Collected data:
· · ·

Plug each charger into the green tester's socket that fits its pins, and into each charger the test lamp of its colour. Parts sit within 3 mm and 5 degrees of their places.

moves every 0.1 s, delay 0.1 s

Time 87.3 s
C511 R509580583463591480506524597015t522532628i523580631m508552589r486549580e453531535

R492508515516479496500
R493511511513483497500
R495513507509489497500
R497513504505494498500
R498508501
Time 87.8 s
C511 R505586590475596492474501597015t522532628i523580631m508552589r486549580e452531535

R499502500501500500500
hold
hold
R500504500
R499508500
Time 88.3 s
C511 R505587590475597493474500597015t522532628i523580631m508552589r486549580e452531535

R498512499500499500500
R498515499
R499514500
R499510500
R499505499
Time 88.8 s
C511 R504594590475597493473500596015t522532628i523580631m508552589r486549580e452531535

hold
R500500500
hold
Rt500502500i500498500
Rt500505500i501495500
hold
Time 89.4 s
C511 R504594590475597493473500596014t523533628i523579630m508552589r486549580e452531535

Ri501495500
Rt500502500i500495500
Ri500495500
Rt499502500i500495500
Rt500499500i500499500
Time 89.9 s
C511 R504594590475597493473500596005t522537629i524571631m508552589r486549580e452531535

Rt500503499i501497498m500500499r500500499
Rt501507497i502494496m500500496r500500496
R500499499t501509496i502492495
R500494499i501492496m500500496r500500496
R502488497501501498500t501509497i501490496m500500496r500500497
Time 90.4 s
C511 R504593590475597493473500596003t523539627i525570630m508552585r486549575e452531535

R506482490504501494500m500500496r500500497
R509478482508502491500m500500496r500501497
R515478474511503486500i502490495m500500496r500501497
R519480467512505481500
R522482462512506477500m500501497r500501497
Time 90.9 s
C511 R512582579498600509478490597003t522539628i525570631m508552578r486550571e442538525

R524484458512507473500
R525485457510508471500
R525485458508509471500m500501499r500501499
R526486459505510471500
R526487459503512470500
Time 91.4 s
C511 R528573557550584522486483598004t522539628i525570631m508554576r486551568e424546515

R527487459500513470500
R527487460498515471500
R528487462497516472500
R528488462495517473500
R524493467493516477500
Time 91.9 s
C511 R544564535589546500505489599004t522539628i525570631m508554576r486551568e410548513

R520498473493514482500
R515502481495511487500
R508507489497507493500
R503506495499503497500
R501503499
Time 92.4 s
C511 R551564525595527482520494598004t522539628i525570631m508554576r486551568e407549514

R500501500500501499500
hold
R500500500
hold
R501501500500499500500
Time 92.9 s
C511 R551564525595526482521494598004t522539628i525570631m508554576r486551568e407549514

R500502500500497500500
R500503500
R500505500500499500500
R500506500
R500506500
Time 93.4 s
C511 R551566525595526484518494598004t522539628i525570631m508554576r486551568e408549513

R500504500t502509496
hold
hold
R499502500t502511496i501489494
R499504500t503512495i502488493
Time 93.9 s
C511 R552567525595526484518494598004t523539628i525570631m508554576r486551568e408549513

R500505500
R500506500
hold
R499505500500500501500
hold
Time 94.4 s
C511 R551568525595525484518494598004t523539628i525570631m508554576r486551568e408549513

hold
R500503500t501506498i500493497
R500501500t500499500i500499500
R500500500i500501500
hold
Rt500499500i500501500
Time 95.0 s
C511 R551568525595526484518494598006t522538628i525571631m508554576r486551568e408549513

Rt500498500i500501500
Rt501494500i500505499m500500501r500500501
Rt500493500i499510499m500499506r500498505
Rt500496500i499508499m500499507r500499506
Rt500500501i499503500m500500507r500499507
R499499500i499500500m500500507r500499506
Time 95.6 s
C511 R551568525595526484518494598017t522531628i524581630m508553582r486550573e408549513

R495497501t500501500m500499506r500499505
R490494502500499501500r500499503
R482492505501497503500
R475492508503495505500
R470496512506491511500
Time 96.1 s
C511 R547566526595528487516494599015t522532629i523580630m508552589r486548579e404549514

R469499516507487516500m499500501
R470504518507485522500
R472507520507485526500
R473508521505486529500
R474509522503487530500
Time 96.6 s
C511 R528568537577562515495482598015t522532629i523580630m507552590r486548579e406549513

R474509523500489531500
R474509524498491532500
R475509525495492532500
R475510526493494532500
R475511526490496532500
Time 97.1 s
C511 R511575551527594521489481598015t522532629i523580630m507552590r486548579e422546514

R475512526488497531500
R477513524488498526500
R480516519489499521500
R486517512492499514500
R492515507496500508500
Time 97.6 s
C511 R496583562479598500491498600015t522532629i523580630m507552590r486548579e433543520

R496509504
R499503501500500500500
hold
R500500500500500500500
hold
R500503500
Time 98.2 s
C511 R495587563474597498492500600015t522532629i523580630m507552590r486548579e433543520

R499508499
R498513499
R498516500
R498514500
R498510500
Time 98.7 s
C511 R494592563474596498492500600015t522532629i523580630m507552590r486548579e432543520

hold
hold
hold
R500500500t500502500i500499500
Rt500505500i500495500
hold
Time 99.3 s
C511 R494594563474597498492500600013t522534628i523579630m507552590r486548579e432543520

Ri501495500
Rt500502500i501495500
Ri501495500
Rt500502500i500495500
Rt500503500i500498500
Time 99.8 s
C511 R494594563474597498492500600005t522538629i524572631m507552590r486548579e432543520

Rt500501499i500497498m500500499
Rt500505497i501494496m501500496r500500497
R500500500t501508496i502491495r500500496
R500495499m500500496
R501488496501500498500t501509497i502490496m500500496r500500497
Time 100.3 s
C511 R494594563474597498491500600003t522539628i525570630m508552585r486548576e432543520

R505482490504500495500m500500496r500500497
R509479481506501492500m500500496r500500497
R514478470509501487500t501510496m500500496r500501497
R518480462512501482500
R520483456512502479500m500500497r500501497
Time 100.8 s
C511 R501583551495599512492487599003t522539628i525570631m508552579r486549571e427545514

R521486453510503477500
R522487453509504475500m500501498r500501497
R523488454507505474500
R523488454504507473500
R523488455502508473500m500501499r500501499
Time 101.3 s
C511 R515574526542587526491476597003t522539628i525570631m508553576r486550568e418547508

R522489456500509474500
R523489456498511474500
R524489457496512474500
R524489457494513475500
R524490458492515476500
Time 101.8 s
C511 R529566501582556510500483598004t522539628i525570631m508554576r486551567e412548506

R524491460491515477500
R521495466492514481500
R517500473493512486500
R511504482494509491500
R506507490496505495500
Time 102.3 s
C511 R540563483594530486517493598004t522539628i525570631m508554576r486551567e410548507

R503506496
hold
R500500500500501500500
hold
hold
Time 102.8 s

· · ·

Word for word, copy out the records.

Plug each charger into the green tester's socket that fits its pins, and into each charger the test lamp of its colour. Parts sit within 3 mm and 5 degrees of their places.

moves every 0.1 s, delay 0.1 s

Time 87.3 s
C511 R509580583463591480506524597015t522532628i523580631m508552589r486549580e453531535

R492508515516479496500
R493511511513483497500
R495513507509489497500
R497513504505494498500
R498508501
Time 87.8 s
C511 R505586590475596492474501597015t522532628i523580631m508552589r486549580e452531535

R499502500501500500500
hold
hold
R500504500
R499508500
Time 88.3 s
C511 R505587590475597493474500597015t522532628i523580631m508552589r486549580e452531535

R498512499500499500500
R498515499
R499514500
R499510500
R499505499
Time 88.8 s
C511 R504594590475597493473500596015t522532628i523580631m508552589r486549580e452531535

hold
R500500500
hold
Rt500502500i500498500
Rt500505500i501495500
hold
Time 89.4 s
C511 R504594590475597493473500596014t523533628i523579630m508552589r486549580e452531535

Ri501495500
Rt500502500i500495500
Ri500495500
Rt499502500i500495500
Rt500499500i500499500
Time 89.9 s
C511 R504594590475597493473500596005t522537629i524571631m508552589r486549580e452531535

Rt500503499i501497498m500500499r500500499
Rt501507497i502494496m500500496r500500496
R500499499t501509496i502492495
R500494499i501492496m500500496r500500496
R502488497501501498500t501509497i501490496m500500496r500500497
Time 90.4 s
C511 R504593590475597493473500596003t523539627i525570630m508552585r486549575e452531535

R506482490504501494500m500500496r500500497
R509478482508502491500m500500496r500501497
R515478474511503486500i502490495m500500496r500501497
R519480467512505481500
R522482462512506477500m500501497r500501497
Time 90.9 s
C511 R512582579498600509478490597003t522539628i525570631m508552578r486550571e442538525

R524484458512507473500
R525485457510508471500
R525485458508509471500m500501499r500501499
R526486459505510471500
R526487459503512470500
Time 91.4 s
C511 R528573557550584522486483598004t522539628i525570631m508554576r486551568e424546515

R527487459500513470500
R527487460498515471500
R528487462497516472500
R528488462495517473500
R524493467493516477500
Time 91.9 s
C511 R544564535589546500505489599004t522539628i525570631m508554576r486551568e410548513

R520498473493514482500
R515502481495511487500
R508507489497507493500
R503506495499503497500
R501503499
Time 92.4 s
C511 R551564525595527482520494598004t522539628i525570631m508554576r486551568e407549514

R500501500500501499500
hold
R500500500
hold
R501501500500499500500
Time 92.9 s
C511 R551564525595526482521494598004t522539628i525570631m508554576r486551568e407549514

R500502500500497500500
R500503500
R500505500500499500500
R500506500
R500506500
Time 93.4 s
C511 R551566525595526484518494598004t522539628i525570631m508554576r486551568e408549513

R500504500t502509496
hold
hold
R499502500t502511496i501489494
R499504500t503512495i502488493
Time 93.9 s
C511 R552567525595526484518494598004t523539628i525570631m508554576r486551568e408549513

R500505500
R500506500
hold
R499505500500500501500
hold
Time 94.4 s
C511 R551568525595525484518494598004t523539628i525570631m508554576r486551568e408549513

hold
R500503500t501506498i500493497
R500501500t500499500i500499500
R500500500i500501500
hold
Rt500499500i500501500
Time 95.0 s
C511 R551568525595526484518494598006t522538628i525571631m508554576r486551568e408549513

Rt500498500i500501500
Rt501494500i500505499m500500501r500500501
Rt500493500i499510499m500499506r500498505
Rt500496500i499508499m500499507r500499506
Rt500500501i499503500m500500507r500499507
R499499500i499500500m500500507r500499506
Time 95.6 s
C511 R551568525595526484518494598017t522531628i524581630m508553582r486550573e408549513

R495497501t500501500m500499506r500499505
R490494502500499501500r500499503
R482492505501497503500
R475492508503495505500
R470496512506491511500
Time 96.1 s
C511 R547566526595528487516494599015t522532629i523580630m508552589r486548579e404549514

R469499516507487516500m499500501
R470504518507485522500
R472507520507485526500
R473508521505486529500
R474509522503487530500
Time 96.6 s
C511 R528568537577562515495482598015t522532629i523580630m507552590r486548579e406549513

R474509523500489531500
R474509524498491532500
R475509525495492532500
R475510526493494532500
R475511526490496532500
Time 97.1 s
C511 R511575551527594521489481598015t522532629i523580630m507552590r486548579e422546514

R475512526488497531500
R477513524488498526500
R480516519489499521500
R486517512492499514500
R492515507496500508500
Time 97.6 s
C511 R496583562479598500491498600015t522532629i523580630m507552590r486548579e433543520

R496509504
R499503501500500500500
hold
R500500500500500500500
hold
R500503500
Time 98.2 s
C511 R495587563474597498492500600015t522532629i523580630m507552590r486548579e433543520

R499508499
R498513499
R498516500
R498514500
R498510500
Time 98.7 s
C511 R494592563474596498492500600015t522532629i523580630m507552590r486548579e432543520

hold
hold
hold
R500500500t500502500i500499500
Rt500505500i500495500
hold
Time 99.3 s
C511 R494594563474597498492500600013t522534628i523579630m507552590r486548579e432543520

Ri501495500
Rt500502500i501495500
Ri501495500
Rt500502500i500495500
Rt500503500i500498500
Time 99.8 s
C511 R494594563474597498492500600005t522538629i524572631m507552590r486548579e432543520

Rt500501499i500497498m500500499
Rt500505497i501494496m501500496r500500497
R500500500t501508496i502491495r500500496
R500495499m500500496
R501488496501500498500t501509497i502490496m500500496r500500497
Time 100.3 s
C511 R494594563474597498491500600003t522539628i525570630m508552585r486548576e432543520

R505482490504500495500m500500496r500500497
R509479481506501492500m500500496r500500497
R514478470509501487500t501510496m500500496r500501497
R518480462512501482500
R520483456512502479500m500500497r500501497
Time 100.8 s
C511 R501583551495599512492487599003t522539628i525570631m508552579r486549571e427545514

R521486453510503477500
R522487453509504475500m500501498r500501497
R523488454507505474500
R523488454504507473500
R523488455502508473500m500501499r500501499
Time 101.3 s
C511 R515574526542587526491476597003t522539628i525570631m508553576r486550568e418547508

R522489456500509474500
R523489456498511474500
R524489457496512474500
R524489457494513475500
R524490458492515476500
Time 101.8 s
C511 R529566501582556510500483598004t522539628i525570631m508554576r486551567e412548506

R524491460491515477500
R521495466492514481500
R517500473493512486500
R511504482494509491500
R506507490496505495500
Time 102.3 s
C511 R540563483594530486517493598004t522539628i525570631m508554576r486551567e410548507

R503506496
hold
R500500500500501500500
hold
hold
Time 102.8 s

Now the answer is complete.